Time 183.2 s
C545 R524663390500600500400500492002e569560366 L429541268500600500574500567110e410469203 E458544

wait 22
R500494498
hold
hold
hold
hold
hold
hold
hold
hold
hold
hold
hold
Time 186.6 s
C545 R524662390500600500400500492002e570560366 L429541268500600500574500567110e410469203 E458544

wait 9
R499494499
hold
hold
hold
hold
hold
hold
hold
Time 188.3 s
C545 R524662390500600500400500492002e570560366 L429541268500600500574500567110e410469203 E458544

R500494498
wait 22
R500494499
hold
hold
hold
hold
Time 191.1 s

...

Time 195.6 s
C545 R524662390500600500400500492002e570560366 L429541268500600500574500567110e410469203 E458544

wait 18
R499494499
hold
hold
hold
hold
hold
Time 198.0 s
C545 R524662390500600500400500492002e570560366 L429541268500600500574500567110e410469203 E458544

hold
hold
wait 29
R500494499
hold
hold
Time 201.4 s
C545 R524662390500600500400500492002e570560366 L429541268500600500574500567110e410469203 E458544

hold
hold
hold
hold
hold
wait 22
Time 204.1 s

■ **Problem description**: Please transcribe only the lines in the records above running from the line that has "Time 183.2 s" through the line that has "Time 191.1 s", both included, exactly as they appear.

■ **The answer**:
Time 183.2 s
C545 R524663390500600500400500492002e569560366 L429541268500600500574500567110e410469203 E458544

wait 22
R500494498
hold
hold
hold
hold
hold
hold
hold
hold
hold
hold
hold
Time 186.6 s
C545 R524662390500600500400500492002e570560366 L429541268500600500574500567110e410469203 E458544

wait 9
R499494499
hold
hold
hold
hold
hold
hold
hold
Time 188.3 s
C545 R524662390500600500400500492002e570560366 L429541268500600500574500567110e410469203 E458544

R500494498
wait 22
R500494499
hold
hold
hold
hold
Time 191.1 s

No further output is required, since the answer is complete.